Increasing the involvement of young fathers in the lives of their children is particularly challenging when fathers are involved in the child welfare system. 

To help meet this challenge, the Center for the Study of Social Policy (CSSP) has just released an excellent policy report (and accompanying video) that includes recommendations to help child welfare agencies and organizations that serve these young fathers (under age 26) and their families. If you work with young fathers involved in the child welfare system, you must read this report. The recommendations fall into the following categories:

  • Father-inclusive organizational culture
  • Father identification
  • Father-focused practice
  • Family time
  • Co-parenting
  • Father-focused services
  • Undocumented fathers
  • Incarcerated fathers
  • Intimate partner violence
  • Data collection and analysis

The good news is National Fatherhood Initiative® (NFI) has resources that can help agencies and organizations implement many of these recommendations. (The content in many of these resources is informed by NFI's participation as part of a three organization team, along with the American Humane Association and the American Bar Association, in running the federal government's National Quality Improvement Center on Non-Resident Fathers and the Child Welfare System, a five-year project that tested and identified innovative models for increasing the engagement of fathers by child welfare agencies and organizations.) Here are some of the most important of those resources that fall into the recommendation categories:

  • Father-inclusive organizational culture: The free Father Friendly Check-Up™, the most comprehensive assessment available on the fit of an organization's culture to serving fathers.
  • Father identification, Family Time, and Father-focused services: The FatherTopics™ Collection for Non-Custodial Dads booster sessions, which includes sessions/workshops that address some of the most important challenges young dads face and that are mentioned in the report (e.g. a lack of understanding of their legal rights and responsibilities, access and visitation, and effectively managing money). 
  • Father-focused practice: A policy brief NFI developed in partnership with CSSP shows how NFI's resources build each of five protective factors vital to the healthy development and well-being of parents and adolescents.
  • Co-parenting: The evidence-based 24/7 Dad® program addresses and improves the co-parenting relationship between fathers and mothers.

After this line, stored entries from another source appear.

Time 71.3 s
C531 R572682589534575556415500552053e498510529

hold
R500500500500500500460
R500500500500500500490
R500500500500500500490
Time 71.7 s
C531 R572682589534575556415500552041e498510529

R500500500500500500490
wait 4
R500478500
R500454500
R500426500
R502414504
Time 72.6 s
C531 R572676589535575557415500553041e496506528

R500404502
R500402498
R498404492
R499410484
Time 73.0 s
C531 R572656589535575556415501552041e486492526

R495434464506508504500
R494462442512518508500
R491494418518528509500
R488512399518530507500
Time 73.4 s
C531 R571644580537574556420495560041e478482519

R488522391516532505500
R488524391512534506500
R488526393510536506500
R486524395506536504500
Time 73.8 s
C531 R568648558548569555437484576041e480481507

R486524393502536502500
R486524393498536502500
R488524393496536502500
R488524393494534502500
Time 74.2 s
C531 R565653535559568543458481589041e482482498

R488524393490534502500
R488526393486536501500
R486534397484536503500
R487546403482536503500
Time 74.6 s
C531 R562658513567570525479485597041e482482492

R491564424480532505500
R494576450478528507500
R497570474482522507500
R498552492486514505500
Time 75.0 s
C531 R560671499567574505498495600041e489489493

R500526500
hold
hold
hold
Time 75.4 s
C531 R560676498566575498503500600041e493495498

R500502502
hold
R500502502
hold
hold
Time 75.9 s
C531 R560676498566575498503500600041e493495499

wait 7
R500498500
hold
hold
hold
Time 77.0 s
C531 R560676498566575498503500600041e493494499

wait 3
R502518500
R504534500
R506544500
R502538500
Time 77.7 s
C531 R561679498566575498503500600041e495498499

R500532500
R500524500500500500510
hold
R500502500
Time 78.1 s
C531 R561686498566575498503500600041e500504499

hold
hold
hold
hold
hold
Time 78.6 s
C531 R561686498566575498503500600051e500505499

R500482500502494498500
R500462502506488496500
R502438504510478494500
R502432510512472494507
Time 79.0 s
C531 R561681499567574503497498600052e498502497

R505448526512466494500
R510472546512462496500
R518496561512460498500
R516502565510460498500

NFI also has a number of brochures, tip cards, and guides for dads and moms that address co-parenting.
  • Incarcerated fathers. The evidence-based InsideOut Dad® program is used in corrections facilities, including facilities that house juvenile fathers. NFI also has a number of brochures that address the needs of these fathers (e.g. tips for successful reentry).
  • Intimate partner violence: The Understanding Domestic Violence™ booster session helps fathers understand the signs of potential and existing domestic violence in themselves and others. Many agencies and organizations use it, along with a domestic violence protocol, to help them meet requirements that they address domestic violence in their fatherhood programs and services.
  • Data collection and analysis: Although the report does not specifically mention the importance of evaluating of fatherhood programs used with young dads, all of NFI's fatherhood programs include surveys for assessing the impact of the programs on pro-fathering attitudes, beliefs, and skills (self-efficacy). 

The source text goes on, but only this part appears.